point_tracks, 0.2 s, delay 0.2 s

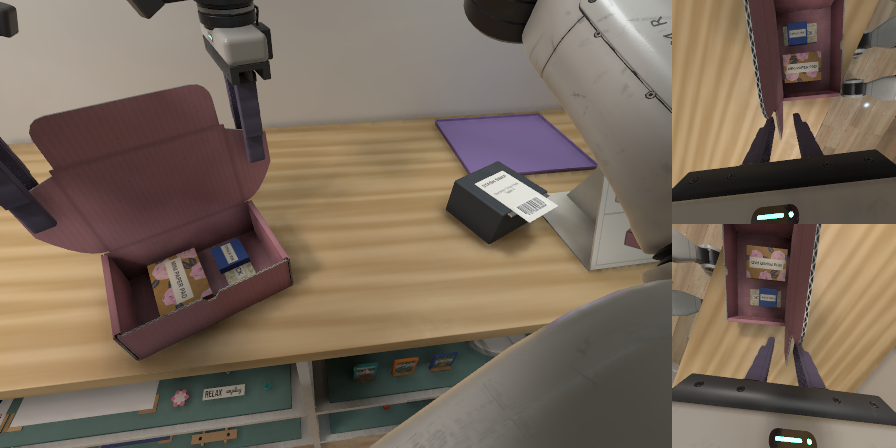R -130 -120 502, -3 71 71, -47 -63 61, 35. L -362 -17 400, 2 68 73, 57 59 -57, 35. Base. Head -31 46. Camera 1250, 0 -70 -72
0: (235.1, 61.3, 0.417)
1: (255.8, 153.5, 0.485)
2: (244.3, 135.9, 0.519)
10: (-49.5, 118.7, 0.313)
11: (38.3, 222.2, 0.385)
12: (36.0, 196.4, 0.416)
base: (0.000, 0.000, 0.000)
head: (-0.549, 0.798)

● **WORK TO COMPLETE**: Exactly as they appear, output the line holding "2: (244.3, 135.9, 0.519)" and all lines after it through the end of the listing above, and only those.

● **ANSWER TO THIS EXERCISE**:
2: (244.3, 135.9, 0.519)
10: (-49.5, 118.7, 0.313)
11: (38.3, 222.2, 0.385)
12: (36.0, 196.4, 0.416)
base: (0.000, 0.000, 0.000)
head: (-0.549, 0.798)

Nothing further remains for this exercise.